If anything, I would argue that the need for the low level languages is disappearing for the general case. As "The Cloud" gets bigger and bigger, and the low level things are handled more and more by a service providers, and they abstract more and more of the day to day, it makes it easier for you to focus on higher level problems.
I do think that the days of being purely ops and needing nothing but shell scripting are going away though. You gotta pick up some python or similar at this point.
> I do think that the days of being purely ops and needing nothing but shell scripting are going away though. You gotta pick up some python or similar at this point.
Maybe 5-10 years down the line, but not this year or next.
I was feeling the exact same way about a year ago. The thing is, once you pick up a programming language, all of your other hard earned Ops skills are still very relevant and will become much more valuable.
Without learning some programming you will go the way of the dinosaur, but by learning a bit you can become significantly more effective than you were before.
I don't necessarily think we're at the end of the line for any skills, just perhaps at the beginning of the line (only time will tell) for a new type of split.

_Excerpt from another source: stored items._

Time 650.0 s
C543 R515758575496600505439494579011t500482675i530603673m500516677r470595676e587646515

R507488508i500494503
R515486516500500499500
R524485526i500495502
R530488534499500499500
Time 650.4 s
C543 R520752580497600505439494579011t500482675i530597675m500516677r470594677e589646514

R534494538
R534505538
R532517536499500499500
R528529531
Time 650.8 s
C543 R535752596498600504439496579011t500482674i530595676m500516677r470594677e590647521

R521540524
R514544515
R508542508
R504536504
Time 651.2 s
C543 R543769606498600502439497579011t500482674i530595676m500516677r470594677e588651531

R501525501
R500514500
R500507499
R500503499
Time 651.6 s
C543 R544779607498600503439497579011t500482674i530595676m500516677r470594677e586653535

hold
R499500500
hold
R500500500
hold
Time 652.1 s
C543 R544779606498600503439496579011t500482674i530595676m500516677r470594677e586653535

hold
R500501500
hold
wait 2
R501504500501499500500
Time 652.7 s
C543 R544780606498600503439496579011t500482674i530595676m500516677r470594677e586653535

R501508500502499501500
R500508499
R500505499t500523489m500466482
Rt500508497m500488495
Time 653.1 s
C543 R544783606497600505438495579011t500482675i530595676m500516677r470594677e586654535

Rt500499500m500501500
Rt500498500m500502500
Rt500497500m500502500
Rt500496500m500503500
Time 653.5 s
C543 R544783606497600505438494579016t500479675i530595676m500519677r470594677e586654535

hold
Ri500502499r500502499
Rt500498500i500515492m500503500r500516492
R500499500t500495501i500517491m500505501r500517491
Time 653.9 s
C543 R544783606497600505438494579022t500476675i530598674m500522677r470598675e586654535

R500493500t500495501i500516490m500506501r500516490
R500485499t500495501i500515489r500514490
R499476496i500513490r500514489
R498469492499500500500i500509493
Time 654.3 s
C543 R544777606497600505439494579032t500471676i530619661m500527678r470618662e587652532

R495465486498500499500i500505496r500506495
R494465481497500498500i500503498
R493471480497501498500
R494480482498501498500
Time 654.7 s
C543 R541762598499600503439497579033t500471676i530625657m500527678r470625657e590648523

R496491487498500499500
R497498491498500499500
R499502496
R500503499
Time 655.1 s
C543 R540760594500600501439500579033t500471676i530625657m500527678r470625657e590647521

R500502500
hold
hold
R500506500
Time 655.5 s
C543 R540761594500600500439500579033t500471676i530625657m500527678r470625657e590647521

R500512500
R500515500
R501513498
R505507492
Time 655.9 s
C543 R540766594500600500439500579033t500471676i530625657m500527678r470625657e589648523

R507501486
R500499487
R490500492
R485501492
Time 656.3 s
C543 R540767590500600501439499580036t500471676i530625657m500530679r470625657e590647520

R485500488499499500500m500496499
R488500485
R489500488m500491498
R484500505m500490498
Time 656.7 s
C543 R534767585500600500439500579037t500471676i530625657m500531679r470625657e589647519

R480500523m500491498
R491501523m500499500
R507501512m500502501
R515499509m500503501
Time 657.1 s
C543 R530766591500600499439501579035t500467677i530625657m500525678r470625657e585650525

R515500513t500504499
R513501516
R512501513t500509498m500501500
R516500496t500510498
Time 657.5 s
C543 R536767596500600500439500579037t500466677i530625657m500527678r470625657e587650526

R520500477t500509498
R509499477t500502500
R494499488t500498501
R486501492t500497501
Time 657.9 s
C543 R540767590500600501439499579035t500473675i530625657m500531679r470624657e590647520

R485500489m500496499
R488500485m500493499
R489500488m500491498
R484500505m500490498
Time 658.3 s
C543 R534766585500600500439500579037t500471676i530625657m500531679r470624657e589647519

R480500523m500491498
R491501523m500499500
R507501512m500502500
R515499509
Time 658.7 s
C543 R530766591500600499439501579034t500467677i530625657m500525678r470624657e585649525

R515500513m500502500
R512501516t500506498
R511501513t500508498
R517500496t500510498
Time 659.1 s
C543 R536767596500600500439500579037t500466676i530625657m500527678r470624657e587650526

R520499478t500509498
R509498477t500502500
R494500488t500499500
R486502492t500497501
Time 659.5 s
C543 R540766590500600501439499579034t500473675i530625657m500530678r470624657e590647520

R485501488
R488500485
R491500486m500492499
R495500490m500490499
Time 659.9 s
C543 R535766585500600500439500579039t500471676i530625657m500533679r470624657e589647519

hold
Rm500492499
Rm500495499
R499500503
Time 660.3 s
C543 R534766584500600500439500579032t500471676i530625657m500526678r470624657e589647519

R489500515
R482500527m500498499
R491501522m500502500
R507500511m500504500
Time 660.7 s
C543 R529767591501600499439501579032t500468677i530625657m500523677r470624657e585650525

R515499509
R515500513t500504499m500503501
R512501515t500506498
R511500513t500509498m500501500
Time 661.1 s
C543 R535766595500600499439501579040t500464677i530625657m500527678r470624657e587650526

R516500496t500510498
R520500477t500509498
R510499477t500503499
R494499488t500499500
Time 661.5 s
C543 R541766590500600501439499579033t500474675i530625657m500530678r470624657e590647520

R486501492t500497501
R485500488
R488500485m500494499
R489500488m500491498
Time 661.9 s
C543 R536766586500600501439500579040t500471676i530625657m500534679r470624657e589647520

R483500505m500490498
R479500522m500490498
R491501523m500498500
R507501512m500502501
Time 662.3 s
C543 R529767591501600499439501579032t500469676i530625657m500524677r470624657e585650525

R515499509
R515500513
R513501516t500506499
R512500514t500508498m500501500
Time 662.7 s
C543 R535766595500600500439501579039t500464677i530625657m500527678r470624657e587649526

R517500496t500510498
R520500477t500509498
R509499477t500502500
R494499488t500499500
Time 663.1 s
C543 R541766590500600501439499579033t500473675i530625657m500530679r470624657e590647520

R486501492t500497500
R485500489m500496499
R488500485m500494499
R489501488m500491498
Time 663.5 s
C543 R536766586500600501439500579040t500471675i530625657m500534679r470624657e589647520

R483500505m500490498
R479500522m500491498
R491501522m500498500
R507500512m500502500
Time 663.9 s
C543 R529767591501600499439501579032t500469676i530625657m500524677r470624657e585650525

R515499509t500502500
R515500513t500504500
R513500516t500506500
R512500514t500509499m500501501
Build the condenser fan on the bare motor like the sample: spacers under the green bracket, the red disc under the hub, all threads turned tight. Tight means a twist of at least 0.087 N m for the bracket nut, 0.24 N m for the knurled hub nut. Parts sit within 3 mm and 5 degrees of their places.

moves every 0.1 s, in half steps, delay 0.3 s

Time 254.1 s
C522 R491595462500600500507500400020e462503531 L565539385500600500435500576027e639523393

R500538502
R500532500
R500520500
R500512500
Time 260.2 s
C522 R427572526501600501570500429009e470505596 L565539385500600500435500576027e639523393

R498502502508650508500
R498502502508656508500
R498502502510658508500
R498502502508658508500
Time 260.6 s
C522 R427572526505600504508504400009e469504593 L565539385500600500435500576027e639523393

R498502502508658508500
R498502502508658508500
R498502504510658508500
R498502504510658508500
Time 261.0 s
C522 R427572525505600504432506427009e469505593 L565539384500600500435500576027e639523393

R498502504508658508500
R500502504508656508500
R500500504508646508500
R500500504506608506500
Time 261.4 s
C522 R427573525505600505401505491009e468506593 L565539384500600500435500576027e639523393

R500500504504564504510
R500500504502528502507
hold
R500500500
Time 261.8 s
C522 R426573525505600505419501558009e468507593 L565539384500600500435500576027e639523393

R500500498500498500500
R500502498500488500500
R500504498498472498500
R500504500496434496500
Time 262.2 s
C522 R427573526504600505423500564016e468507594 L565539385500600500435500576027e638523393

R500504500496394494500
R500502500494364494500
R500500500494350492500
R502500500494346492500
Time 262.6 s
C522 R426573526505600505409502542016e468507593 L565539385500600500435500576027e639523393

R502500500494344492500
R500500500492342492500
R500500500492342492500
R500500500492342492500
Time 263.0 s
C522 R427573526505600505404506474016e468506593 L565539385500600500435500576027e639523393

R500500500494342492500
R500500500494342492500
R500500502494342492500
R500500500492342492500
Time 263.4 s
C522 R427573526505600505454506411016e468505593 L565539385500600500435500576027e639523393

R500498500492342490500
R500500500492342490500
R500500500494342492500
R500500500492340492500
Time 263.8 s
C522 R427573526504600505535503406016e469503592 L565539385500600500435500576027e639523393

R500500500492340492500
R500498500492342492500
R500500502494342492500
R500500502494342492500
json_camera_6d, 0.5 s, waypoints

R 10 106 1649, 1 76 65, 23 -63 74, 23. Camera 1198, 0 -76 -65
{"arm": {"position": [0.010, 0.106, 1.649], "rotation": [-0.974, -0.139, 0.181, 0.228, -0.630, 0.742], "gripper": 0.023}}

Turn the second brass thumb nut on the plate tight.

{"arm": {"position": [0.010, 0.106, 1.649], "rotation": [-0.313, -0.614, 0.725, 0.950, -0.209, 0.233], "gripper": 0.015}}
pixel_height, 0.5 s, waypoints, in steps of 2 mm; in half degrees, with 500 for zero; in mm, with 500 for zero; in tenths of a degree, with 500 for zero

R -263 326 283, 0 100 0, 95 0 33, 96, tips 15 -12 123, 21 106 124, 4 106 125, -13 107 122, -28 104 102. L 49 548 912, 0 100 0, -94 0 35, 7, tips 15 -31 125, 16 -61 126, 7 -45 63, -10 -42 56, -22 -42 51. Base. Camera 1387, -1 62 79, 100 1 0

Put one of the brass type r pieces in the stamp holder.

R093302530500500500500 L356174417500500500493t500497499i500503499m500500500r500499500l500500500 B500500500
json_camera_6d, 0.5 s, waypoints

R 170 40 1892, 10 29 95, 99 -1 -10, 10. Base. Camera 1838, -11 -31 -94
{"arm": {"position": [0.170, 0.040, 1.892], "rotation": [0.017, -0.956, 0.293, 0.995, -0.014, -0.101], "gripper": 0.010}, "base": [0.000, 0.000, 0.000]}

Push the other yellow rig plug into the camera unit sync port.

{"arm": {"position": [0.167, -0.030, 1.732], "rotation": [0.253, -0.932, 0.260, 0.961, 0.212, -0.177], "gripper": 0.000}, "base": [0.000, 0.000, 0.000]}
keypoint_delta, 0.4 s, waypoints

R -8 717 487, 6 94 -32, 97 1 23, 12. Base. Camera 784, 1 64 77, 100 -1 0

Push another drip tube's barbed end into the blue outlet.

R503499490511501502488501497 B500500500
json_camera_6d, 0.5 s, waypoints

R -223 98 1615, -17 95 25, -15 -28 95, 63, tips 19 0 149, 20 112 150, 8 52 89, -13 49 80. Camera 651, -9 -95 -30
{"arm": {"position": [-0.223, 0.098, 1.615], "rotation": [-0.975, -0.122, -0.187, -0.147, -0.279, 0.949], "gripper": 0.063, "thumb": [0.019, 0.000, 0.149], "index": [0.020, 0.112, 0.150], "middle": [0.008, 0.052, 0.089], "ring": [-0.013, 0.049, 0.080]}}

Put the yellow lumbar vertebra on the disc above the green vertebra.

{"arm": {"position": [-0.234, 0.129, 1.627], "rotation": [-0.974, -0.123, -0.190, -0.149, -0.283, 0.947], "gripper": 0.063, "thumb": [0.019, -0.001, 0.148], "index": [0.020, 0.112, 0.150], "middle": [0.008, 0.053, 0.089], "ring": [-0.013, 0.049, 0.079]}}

Either way, existing knowledge seems not to be EOL, but rather complements skills that were traditionally kept separate.
Additionally, it always takes plenty of time for legacy systems and processes to become forgotten, so even for those who can't or simply don't want to adapt, I feel like there's plenty of work still out there at places where change must occur more slowly, or where long-term investments have been made.
I'm a freelancer who always winds up as "the ops person", and I'm just waiting for my copy of this book to come from Amazon. I watched a video of a talk about this book---sadly I can't find it on Youtube anymore. A HN comment linked to it last week. It was interesting but I'm hoping the book will have a lot more meat.
A few thoughts:
> Google places a 50% cap on the amount of “ops” work for SREs: Upper bound. Actual amount of ops work is expected to be much lower
I didn't catch the "upper bound" part from the talk. Good to know! I really enjoy being a developer-who-does-ops. I wouldn't want to be a sysadmin, and 50% ops is probably my limit for happiness.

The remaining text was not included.